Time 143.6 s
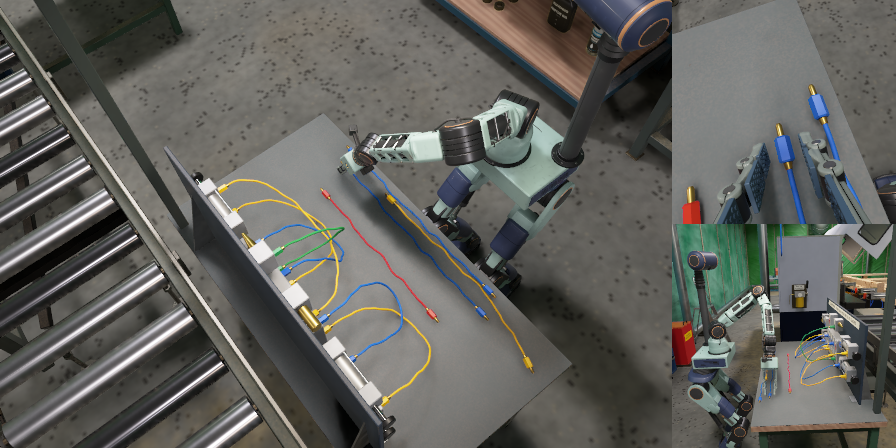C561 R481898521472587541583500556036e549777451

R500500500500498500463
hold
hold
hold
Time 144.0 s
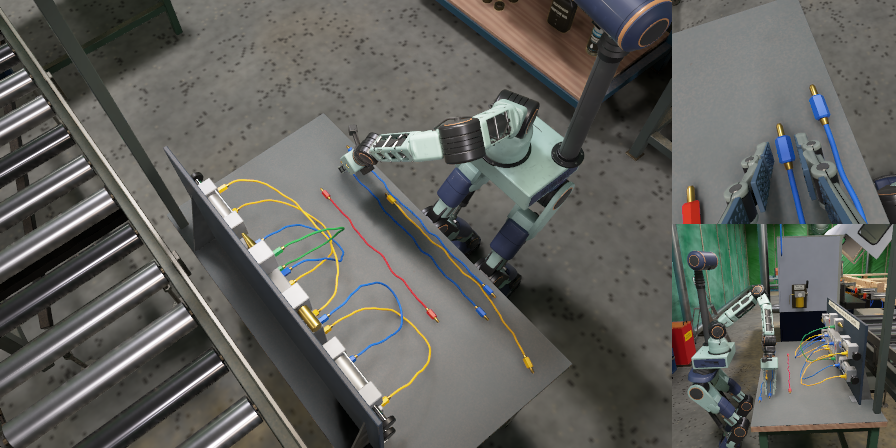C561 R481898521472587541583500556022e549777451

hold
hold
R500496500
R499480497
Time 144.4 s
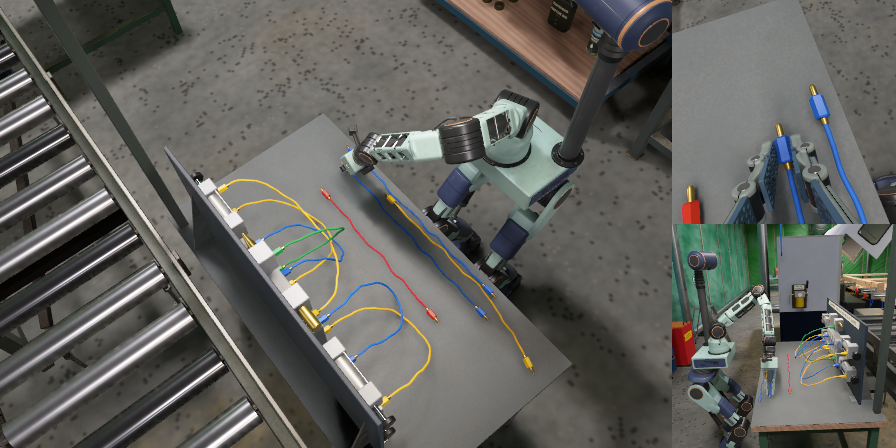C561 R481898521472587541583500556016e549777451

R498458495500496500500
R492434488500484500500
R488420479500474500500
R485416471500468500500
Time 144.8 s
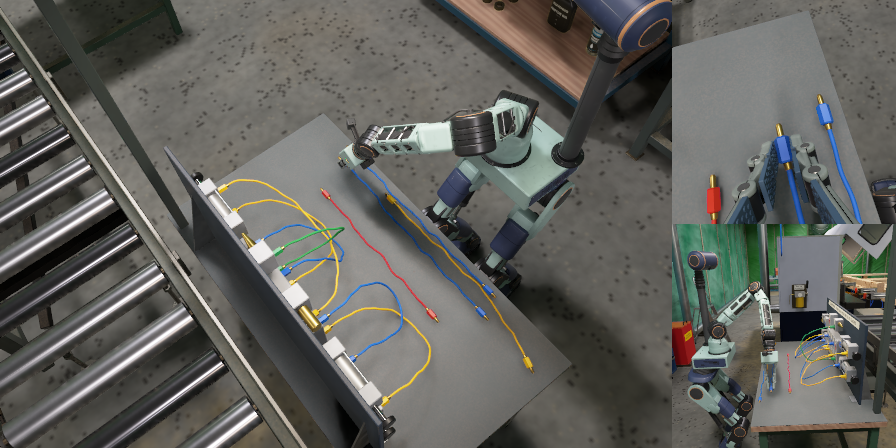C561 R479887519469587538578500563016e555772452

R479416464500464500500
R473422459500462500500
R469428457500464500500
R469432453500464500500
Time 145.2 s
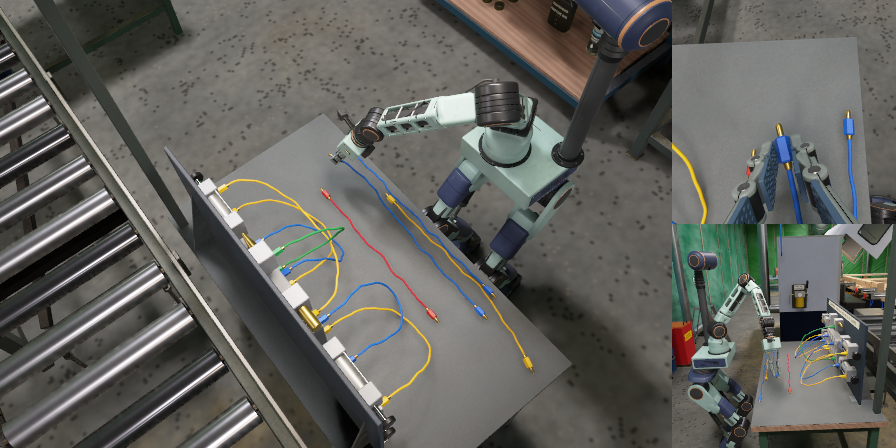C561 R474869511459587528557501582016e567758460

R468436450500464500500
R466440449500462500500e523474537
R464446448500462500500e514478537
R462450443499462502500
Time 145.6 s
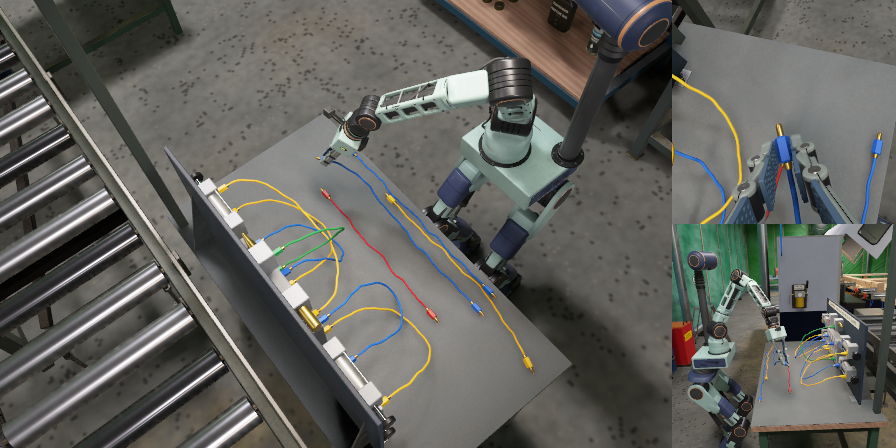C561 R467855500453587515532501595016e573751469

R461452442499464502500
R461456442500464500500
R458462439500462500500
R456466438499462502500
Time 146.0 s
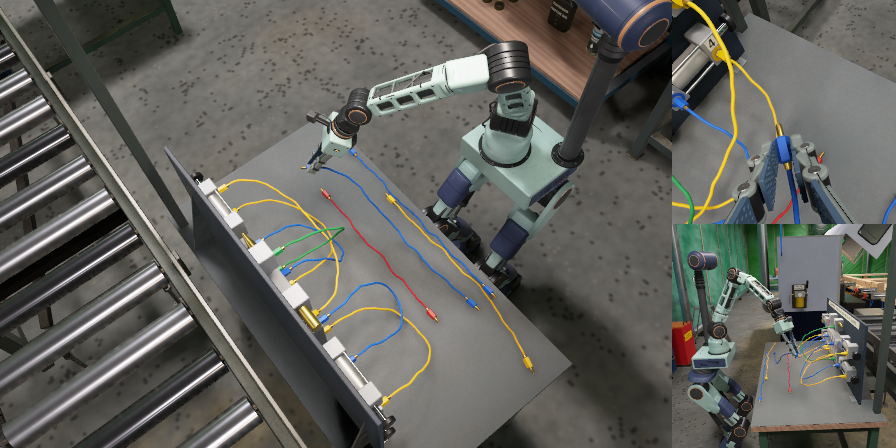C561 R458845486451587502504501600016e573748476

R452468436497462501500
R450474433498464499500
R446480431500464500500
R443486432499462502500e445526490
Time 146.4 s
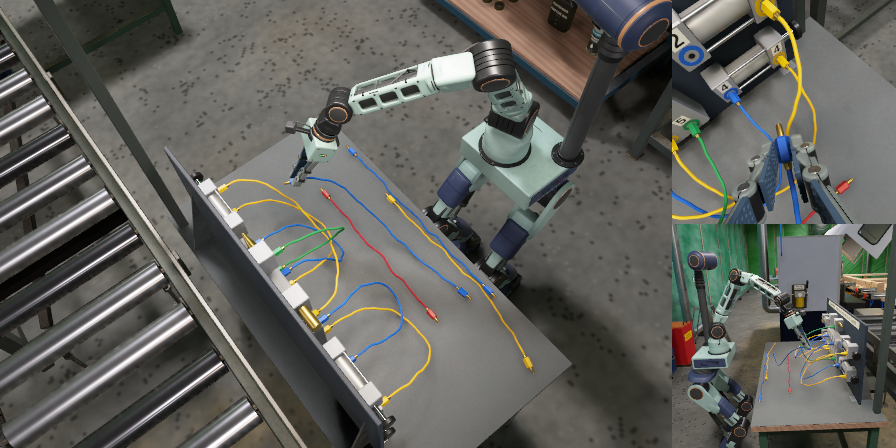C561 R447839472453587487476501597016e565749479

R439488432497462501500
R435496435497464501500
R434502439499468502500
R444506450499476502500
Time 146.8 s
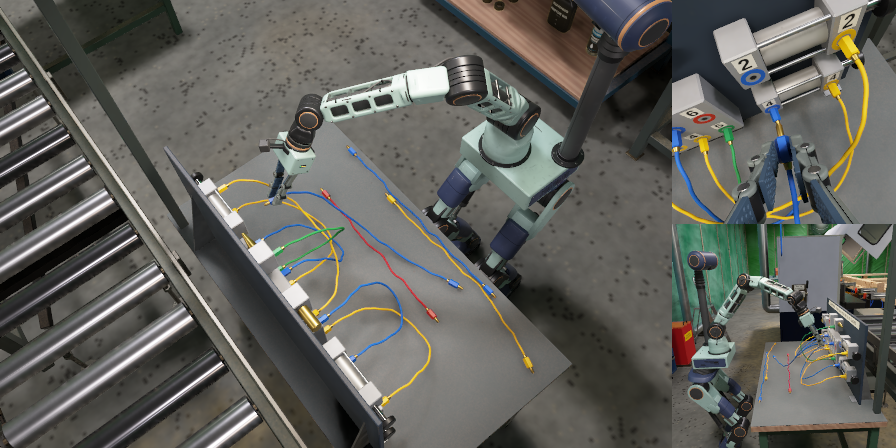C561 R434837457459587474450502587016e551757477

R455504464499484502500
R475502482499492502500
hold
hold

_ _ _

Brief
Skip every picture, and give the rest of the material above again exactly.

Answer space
Time 143.6 s
C561 R481898521472587541583500556036e549777451

R500500500500498500463
hold
hold
hold
Time 144.0 s
C561 R481898521472587541583500556022e549777451

hold
hold
R500496500
R499480497
Time 144.4 s
C561 R481898521472587541583500556016e549777451

R498458495500496500500
R492434488500484500500
R488420479500474500500
R485416471500468500500
Time 144.8 s
C561 R479887519469587538578500563016e555772452

R479416464500464500500
R473422459500462500500
R469428457500464500500
R469432453500464500500
Time 145.2 s
C561 R474869511459587528557501582016e567758460

R468436450500464500500
R466440449500462500500e523474537
R464446448500462500500e514478537
R462450443499462502500
Time 145.6 s
C561 R467855500453587515532501595016e573751469

R461452442499464502500
R461456442500464500500
R458462439500462500500
R456466438499462502500
Time 146.0 s
C561 R458845486451587502504501600016e573748476

R452468436497462501500
R450474433498464499500
R446480431500464500500
R443486432499462502500e445526490
Time 146.4 s
C561 R447839472453587487476501597016e565749479

R439488432497462501500
R435496435497464501500
R434502439499468502500
R444506450499476502500
Time 146.8 s
C561 R434837457459587474450502587016e551757477

R455504464499484502500
R475502482499492502500
hold
hold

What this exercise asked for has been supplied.